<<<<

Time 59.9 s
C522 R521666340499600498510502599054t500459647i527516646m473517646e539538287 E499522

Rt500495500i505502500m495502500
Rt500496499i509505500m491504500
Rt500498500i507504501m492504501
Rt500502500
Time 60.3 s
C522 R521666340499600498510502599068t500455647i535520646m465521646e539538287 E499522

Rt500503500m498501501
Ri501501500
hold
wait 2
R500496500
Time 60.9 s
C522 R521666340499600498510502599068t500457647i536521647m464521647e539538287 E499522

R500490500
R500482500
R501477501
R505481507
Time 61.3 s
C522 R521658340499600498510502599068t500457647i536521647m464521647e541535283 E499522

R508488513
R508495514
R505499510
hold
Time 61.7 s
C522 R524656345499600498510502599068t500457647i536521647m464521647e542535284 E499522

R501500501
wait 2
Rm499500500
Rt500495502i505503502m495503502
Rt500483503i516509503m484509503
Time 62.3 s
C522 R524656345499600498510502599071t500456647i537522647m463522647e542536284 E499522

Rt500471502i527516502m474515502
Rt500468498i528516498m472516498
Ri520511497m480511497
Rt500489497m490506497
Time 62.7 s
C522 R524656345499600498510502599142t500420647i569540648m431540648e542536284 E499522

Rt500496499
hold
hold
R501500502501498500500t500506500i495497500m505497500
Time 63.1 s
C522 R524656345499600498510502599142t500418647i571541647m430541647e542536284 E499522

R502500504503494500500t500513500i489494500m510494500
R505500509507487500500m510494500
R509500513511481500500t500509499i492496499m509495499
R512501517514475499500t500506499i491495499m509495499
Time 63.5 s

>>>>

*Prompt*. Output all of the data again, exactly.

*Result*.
Time 59.9 s
C522 R521666340499600498510502599054t500459647i527516646m473517646e539538287 E499522

Rt500495500i505502500m495502500
Rt500496499i509505500m491504500
Rt500498500i507504501m492504501
Rt500502500
Time 60.3 s
C522 R521666340499600498510502599068t500455647i535520646m465521646e539538287 E499522

Rt500503500m498501501
Ri501501500
hold
wait 2
R500496500
Time 60.9 s
C522 R521666340499600498510502599068t500457647i536521647m464521647e539538287 E499522

R500490500
R500482500
R501477501
R505481507
Time 61.3 s
C522 R521658340499600498510502599068t500457647i536521647m464521647e541535283 E499522

R508488513
R508495514
R505499510
hold
Time 61.7 s
C522 R524656345499600498510502599068t500457647i536521647m464521647e542535284 E499522

R501500501
wait 2
Rm499500500
Rt500495502i505503502m495503502
Rt500483503i516509503m484509503
Time 62.3 s
C522 R524656345499600498510502599071t500456647i537522647m463522647e542536284 E499522

Rt500471502i527516502m474515502
Rt500468498i528516498m472516498
Ri520511497m480511497
Rt500489497m490506497
Time 62.7 s
C522 R524656345499600498510502599142t500420647i569540648m431540648e542536284 E499522

Rt500496499
hold
hold
R501500502501498500500t500506500i495497500m505497500
Time 63.1 s
C522 R524656345499600498510502599142t500418647i571541647m430541647e542536284 E499522

R502500504503494500500t500513500i489494500m510494500
R505500509507487500500m510494500
R509500513511481500500t500509499i492496499m509495499
R512501517514475499500t500506499i491495499m509495499
Time 63.5 s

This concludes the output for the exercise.